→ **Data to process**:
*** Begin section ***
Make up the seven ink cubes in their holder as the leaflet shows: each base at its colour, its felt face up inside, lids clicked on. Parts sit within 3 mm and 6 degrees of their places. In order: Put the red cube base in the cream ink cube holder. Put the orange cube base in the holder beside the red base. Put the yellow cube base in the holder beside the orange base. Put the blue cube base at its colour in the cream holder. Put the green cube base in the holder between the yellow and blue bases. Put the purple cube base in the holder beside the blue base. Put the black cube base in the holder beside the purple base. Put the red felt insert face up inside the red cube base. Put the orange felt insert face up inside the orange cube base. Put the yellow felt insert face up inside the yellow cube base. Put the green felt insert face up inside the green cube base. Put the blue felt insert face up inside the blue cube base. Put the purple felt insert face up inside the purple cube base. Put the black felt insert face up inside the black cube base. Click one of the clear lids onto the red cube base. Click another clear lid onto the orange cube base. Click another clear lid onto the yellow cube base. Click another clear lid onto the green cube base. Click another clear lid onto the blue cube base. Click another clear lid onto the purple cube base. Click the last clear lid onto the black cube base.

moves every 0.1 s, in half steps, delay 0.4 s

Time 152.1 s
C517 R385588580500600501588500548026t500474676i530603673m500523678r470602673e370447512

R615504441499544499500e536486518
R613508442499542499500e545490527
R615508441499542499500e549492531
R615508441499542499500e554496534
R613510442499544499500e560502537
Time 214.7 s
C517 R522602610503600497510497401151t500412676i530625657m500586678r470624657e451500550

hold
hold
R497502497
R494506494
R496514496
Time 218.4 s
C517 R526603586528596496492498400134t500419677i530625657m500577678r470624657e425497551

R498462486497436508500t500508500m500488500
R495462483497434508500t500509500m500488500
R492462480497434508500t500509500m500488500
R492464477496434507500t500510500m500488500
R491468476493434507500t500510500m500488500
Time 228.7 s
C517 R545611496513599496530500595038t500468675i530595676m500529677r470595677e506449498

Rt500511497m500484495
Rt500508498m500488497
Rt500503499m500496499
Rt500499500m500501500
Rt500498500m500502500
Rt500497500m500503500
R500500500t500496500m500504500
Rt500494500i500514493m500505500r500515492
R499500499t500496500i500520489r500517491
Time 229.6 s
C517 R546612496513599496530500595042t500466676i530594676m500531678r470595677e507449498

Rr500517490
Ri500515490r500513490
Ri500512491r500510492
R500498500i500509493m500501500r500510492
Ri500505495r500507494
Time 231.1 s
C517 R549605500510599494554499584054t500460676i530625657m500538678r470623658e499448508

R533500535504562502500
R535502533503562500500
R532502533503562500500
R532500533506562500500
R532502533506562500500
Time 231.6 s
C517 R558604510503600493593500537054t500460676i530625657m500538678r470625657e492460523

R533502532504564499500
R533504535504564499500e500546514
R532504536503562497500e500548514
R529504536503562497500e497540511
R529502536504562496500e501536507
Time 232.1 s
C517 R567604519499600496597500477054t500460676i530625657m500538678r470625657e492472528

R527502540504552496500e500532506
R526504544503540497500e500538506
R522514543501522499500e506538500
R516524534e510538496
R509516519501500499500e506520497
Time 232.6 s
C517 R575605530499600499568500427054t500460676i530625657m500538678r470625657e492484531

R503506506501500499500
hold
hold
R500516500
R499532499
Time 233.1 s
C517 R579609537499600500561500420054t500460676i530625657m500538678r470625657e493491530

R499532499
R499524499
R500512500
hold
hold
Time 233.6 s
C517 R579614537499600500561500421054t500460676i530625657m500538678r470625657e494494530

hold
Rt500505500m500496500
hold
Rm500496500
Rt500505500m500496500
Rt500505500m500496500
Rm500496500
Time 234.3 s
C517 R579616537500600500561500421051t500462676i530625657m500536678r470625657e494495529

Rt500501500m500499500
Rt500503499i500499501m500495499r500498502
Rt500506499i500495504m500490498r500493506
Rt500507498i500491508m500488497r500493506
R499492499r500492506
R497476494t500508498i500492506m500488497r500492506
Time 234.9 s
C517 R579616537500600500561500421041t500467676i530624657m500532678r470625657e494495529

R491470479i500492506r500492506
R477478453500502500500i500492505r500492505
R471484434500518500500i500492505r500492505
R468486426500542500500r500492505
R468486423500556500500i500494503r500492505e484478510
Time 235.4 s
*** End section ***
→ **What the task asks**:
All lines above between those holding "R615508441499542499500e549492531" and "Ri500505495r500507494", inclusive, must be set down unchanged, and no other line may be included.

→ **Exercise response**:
R615508441499542499500e549492531
R615508441499542499500e554496534
R613510442499544499500e560502537
Time 214.7 s
C517 R522602610503600497510497401151t500412676i530625657m500586678r470624657e451500550

hold
hold
R497502497
R494506494
R496514496
Time 218.4 s
C517 R526603586528596496492498400134t500419677i530625657m500577678r470624657e425497551

R498462486497436508500t500508500m500488500
R495462483497434508500t500509500m500488500
R492462480497434508500t500509500m500488500
R492464477496434507500t500510500m500488500
R491468476493434507500t500510500m500488500
Time 228.7 s
C517 R545611496513599496530500595038t500468675i530595676m500529677r470595677e506449498

Rt500511497m500484495
Rt500508498m500488497
Rt500503499m500496499
Rt500499500m500501500
Rt500498500m500502500
Rt500497500m500503500
R500500500t500496500m500504500
Rt500494500i500514493m500505500r500515492
R499500499t500496500i500520489r500517491
Time 229.6 s
C517 R546612496513599496530500595042t500466676i530594676m500531678r470595677e507449498

Rr500517490
Ri500515490r500513490
Ri500512491r500510492
R500498500i500509493m500501500r500510492
Ri500505495r500507494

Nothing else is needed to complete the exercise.